For level i we deal with it somewhat similar to Quantify where a single node of f is turned into two. To this end, we need to introduce the same idea as we did for the product construction etc. with the std::variant<skipto, output> and the policy::may_skip optimisation, where we use skipto if g is not on level i.

The pruning of the If-Then-Else still apply. Ideas from Quantification also somewhat applies here.

If any branches of f become NIL (due to a sink in g), then we should not differentiate between (..., t, NIL) and (..., NIL, t). As a convention, just always have the NIL in the last of the two.
If both branches are for the same node in f then set both the g and the second f node to NIL.
Unlike in Quantification we cannot sort f's targets! This is due to us having to remember which one belongs to the true and which one to the false branch.

All of this should be possible to do with the policy pattern on the algorithm in the adiar/bdd/if_then_else.cpp.
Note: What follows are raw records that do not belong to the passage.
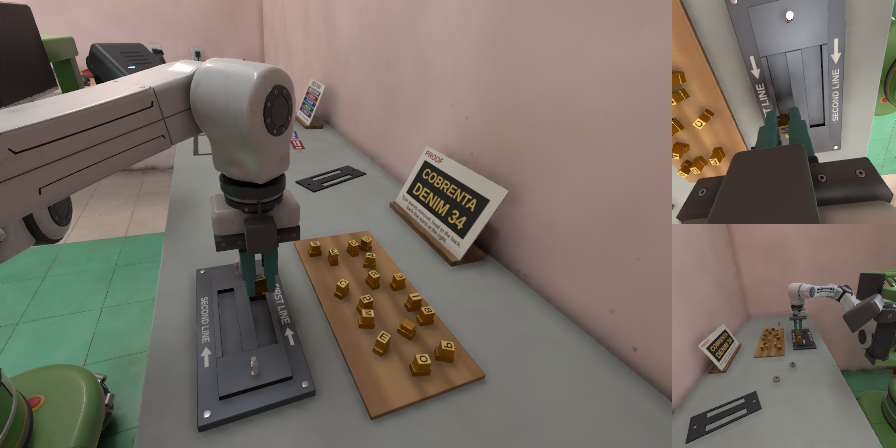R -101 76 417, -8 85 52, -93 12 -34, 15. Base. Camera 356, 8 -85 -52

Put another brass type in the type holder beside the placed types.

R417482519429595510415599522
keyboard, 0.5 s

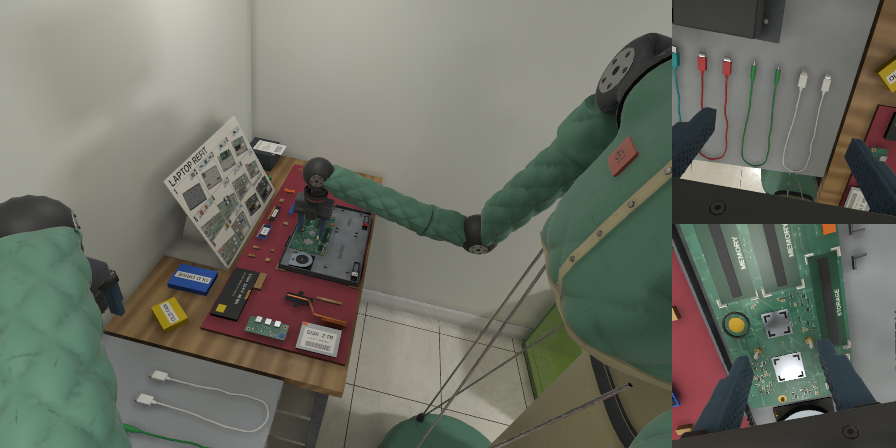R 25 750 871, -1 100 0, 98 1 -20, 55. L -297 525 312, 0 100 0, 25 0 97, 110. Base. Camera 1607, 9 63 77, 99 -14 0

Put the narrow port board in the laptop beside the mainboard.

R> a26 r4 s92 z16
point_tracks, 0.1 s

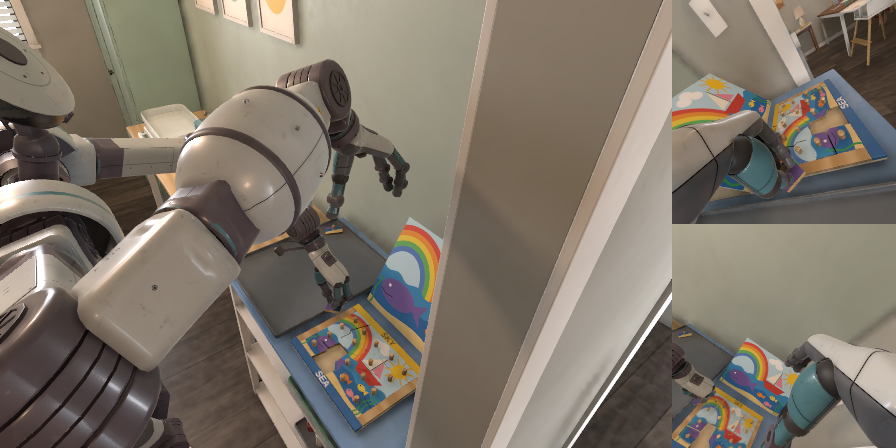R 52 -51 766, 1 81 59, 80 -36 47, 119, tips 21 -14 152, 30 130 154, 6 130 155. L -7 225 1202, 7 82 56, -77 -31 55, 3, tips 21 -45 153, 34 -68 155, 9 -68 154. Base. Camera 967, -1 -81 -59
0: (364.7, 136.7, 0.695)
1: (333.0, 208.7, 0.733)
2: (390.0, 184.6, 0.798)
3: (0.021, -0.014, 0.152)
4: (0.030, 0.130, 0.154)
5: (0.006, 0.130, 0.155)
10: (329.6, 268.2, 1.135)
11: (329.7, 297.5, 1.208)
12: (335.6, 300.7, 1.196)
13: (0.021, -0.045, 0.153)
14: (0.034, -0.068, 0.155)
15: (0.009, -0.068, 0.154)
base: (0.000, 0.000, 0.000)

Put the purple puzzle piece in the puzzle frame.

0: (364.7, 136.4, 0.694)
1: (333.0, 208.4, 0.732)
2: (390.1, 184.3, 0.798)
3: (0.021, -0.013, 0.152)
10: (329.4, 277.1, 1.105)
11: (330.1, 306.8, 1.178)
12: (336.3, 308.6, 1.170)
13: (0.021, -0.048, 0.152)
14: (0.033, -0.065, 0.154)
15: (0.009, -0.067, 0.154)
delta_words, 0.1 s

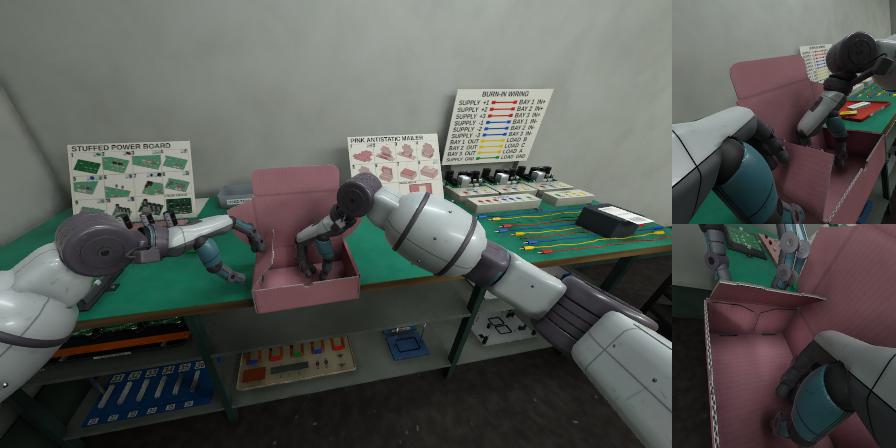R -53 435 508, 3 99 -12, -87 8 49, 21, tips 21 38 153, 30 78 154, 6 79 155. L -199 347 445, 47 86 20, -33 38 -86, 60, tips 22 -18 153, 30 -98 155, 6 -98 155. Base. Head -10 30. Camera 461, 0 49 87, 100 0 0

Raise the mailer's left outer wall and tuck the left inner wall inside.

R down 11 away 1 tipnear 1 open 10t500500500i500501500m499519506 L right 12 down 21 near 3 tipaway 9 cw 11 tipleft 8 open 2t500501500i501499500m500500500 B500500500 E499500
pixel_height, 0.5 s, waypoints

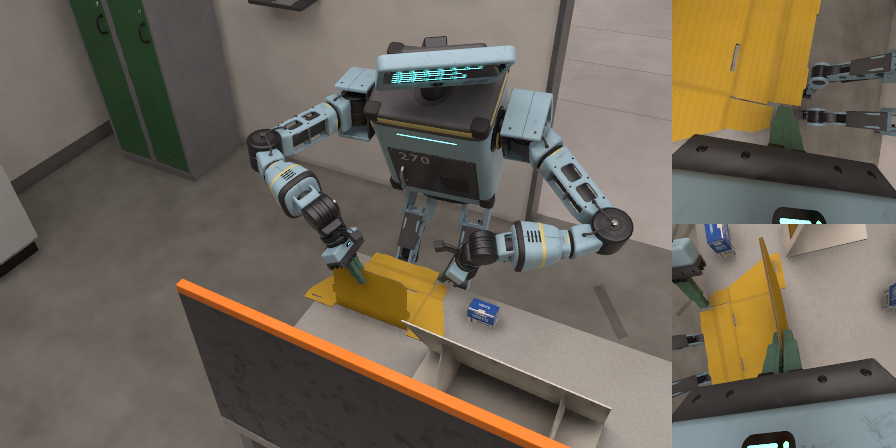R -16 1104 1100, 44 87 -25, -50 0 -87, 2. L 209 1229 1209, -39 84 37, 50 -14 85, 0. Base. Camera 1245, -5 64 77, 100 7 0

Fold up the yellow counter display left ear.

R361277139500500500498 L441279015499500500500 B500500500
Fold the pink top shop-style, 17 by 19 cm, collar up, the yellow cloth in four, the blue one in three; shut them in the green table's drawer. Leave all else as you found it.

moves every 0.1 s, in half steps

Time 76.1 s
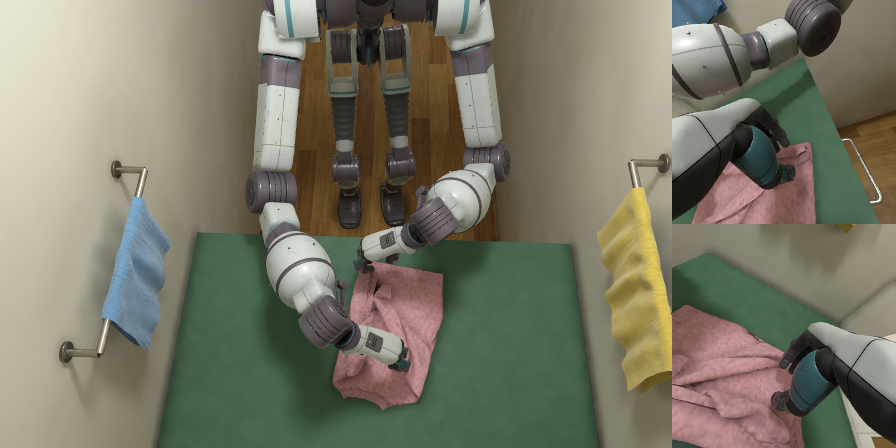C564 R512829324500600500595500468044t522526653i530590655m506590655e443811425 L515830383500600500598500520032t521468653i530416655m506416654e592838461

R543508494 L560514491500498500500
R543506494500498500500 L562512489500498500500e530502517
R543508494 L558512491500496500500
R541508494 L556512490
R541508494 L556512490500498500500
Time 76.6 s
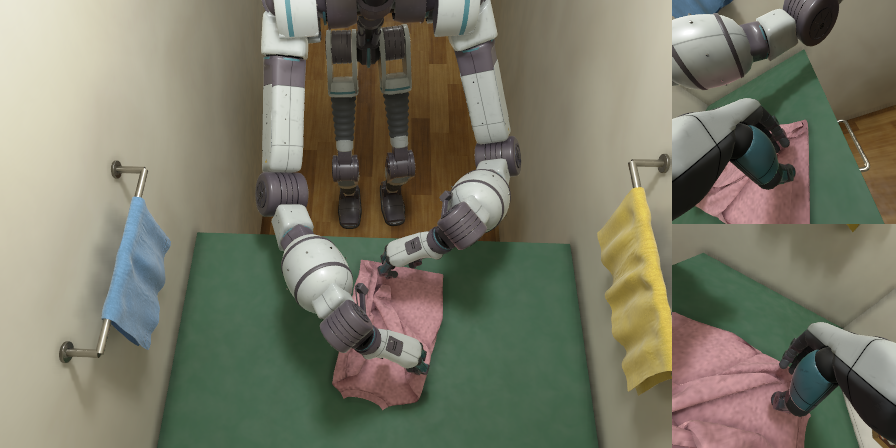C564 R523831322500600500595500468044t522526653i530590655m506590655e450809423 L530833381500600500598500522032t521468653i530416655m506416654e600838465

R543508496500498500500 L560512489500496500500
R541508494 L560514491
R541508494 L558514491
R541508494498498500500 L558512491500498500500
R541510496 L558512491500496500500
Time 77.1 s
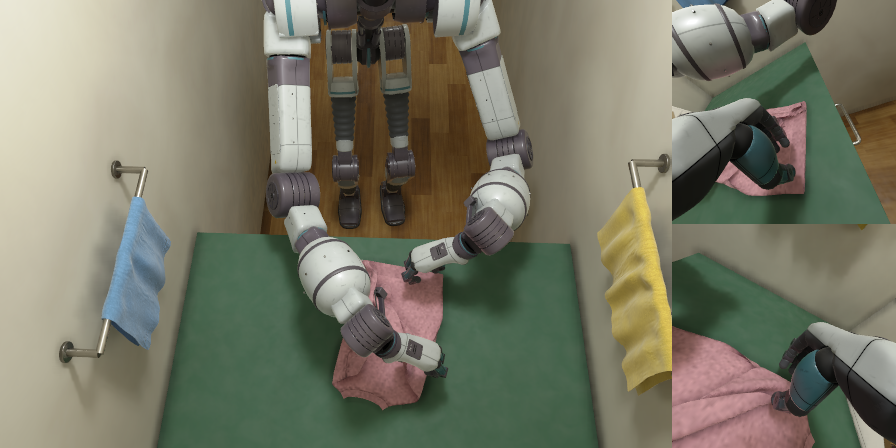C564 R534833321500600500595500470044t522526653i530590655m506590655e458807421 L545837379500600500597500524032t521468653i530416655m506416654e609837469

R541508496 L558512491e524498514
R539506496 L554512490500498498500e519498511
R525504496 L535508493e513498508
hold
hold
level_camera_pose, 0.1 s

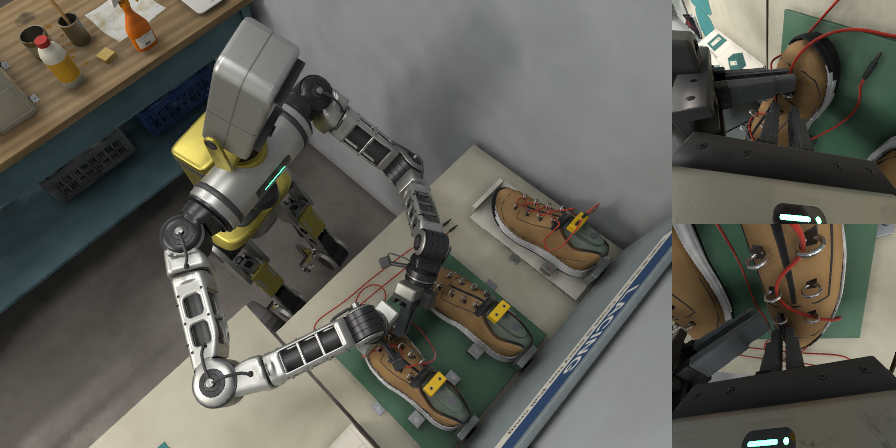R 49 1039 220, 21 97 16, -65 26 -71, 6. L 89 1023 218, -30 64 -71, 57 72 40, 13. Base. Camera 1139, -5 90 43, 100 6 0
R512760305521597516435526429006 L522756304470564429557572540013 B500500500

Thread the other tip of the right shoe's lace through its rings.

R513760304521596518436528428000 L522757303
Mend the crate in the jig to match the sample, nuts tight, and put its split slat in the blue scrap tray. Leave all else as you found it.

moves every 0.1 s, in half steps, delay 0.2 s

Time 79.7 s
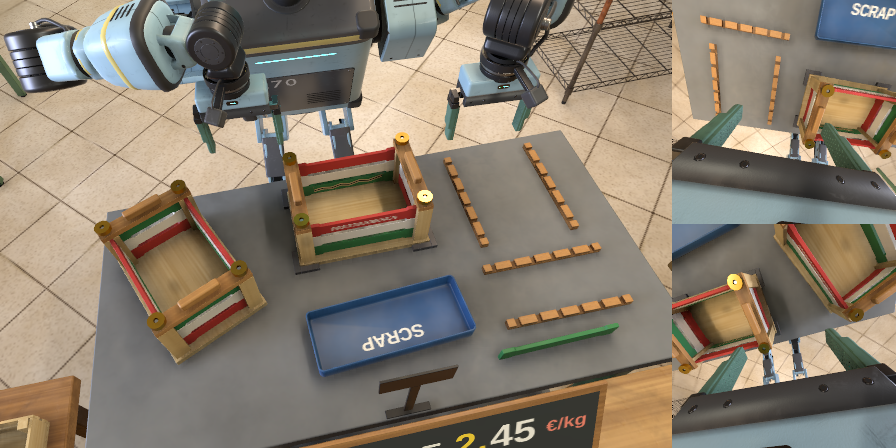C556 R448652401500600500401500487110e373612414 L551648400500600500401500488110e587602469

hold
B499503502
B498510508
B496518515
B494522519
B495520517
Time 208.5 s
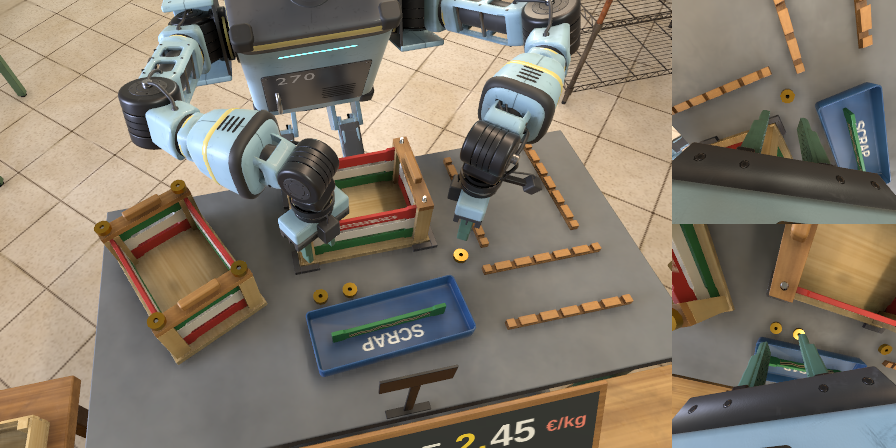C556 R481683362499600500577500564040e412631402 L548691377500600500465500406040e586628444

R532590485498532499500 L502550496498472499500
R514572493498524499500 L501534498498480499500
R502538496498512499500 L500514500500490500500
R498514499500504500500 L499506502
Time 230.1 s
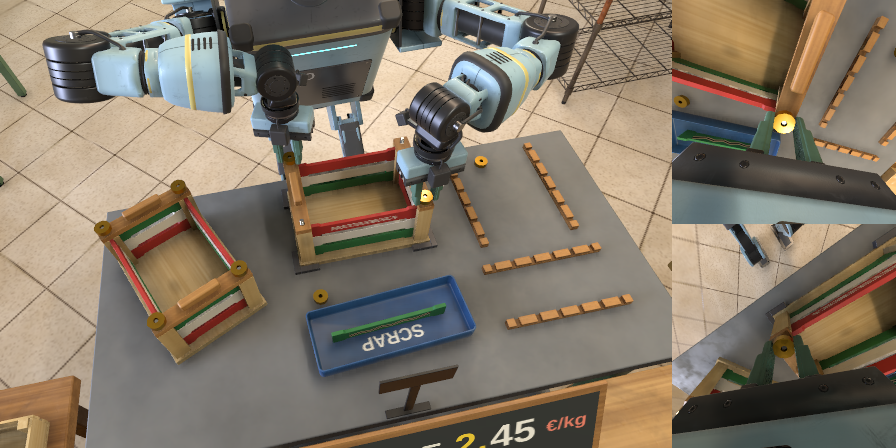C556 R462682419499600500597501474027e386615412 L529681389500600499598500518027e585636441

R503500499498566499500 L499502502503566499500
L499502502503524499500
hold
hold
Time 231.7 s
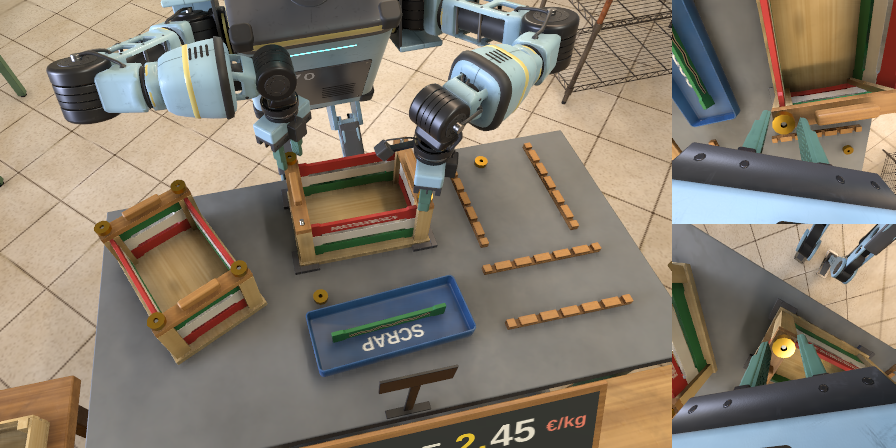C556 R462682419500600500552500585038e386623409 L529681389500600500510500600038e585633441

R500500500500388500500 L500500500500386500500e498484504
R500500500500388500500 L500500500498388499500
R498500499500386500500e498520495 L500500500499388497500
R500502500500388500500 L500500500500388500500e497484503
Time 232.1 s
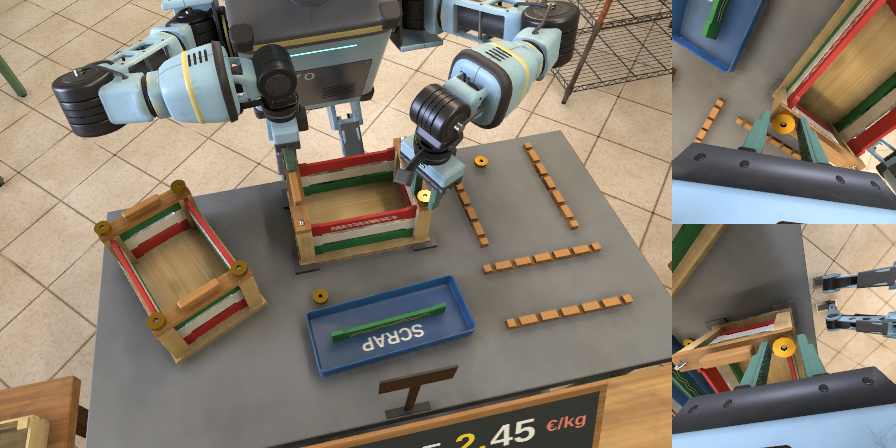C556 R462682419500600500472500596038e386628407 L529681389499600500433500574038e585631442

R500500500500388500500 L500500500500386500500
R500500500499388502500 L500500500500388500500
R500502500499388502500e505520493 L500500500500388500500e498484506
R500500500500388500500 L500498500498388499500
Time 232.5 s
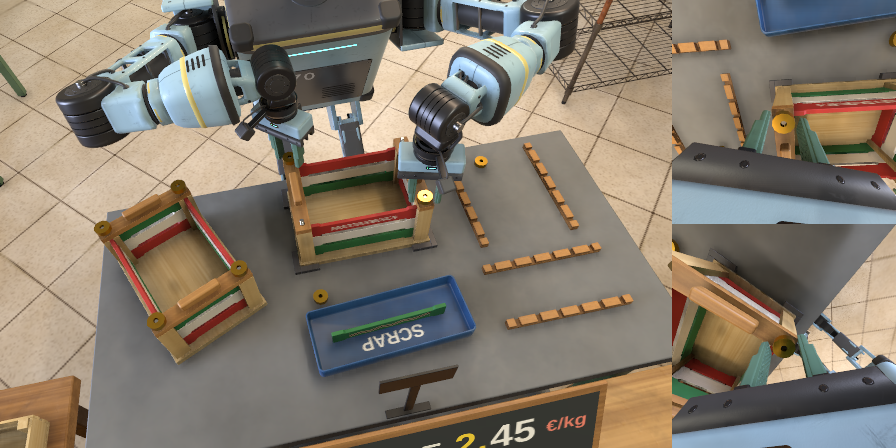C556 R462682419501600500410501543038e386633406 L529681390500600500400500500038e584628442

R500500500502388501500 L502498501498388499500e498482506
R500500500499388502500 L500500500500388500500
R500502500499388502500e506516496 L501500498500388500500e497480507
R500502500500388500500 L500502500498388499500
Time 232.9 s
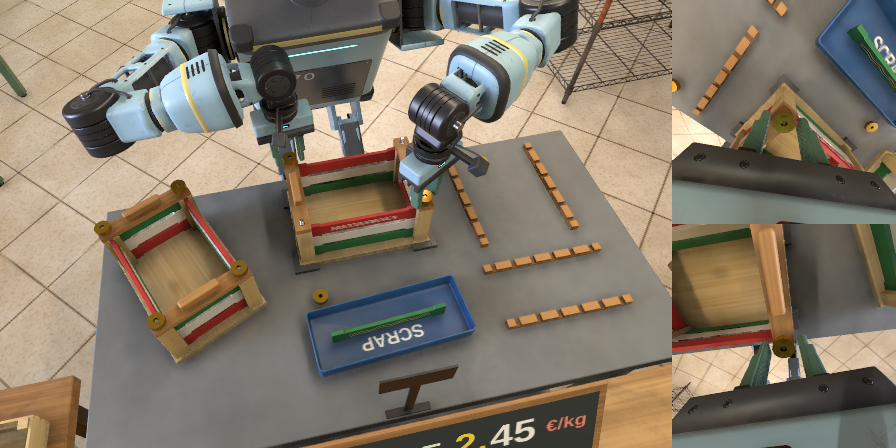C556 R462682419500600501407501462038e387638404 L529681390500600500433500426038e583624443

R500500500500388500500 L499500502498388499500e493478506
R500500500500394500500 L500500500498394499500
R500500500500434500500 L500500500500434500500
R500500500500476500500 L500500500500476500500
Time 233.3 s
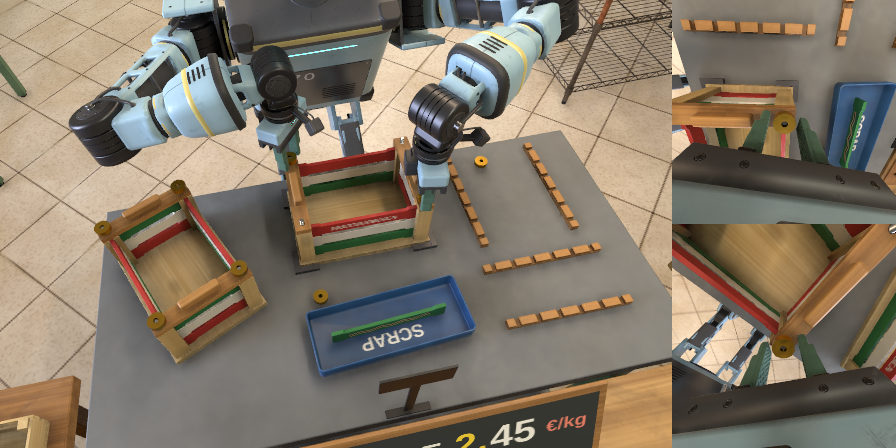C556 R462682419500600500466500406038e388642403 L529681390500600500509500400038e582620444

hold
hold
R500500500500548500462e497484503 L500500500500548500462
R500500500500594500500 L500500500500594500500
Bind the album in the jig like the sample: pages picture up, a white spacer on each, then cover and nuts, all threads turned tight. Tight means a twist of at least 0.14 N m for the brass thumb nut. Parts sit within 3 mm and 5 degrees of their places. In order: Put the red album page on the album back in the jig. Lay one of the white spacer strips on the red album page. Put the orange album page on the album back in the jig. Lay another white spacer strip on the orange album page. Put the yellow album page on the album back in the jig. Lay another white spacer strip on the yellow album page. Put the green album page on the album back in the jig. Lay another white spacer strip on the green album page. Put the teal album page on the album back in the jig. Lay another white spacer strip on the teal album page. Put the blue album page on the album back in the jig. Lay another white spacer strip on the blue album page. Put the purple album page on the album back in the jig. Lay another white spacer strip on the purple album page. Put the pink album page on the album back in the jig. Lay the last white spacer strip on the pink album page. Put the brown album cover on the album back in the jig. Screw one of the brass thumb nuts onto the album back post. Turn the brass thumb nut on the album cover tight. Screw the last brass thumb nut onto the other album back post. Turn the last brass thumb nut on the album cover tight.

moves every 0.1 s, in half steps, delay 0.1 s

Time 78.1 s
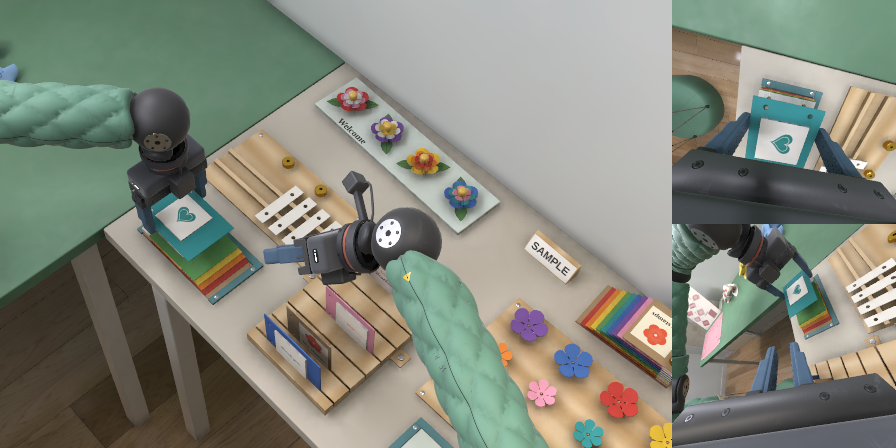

Move the main logic in adiar/bdd/if_then_else.cpp to a templated function in adiar/internal/prod3.h and turn bdd_ite into a call to prod3. The following things should stay in bdd_ite
- Collapse to the Apply operation.
- Zipping of disjunct levels case.

When this is done, then slowly add enough hooks in the policy of prod3 to vary the behaviour between the two algorithms.

More options in adiar::adiar_init

Partially in the same spirit as #15 it would be of use to us to hide initialisation of TPIE in an init function for Adiar. This function can provide one or more of the following options:

Specify the memory allowed to be used.
Implemented in #64
Specify the folder to place the temporary files.
Implemented in #93
Specify the number of bits used for the label, i.e. the varcount.
Not implemented, but increased to 24 bits in #107 . See the comment further below.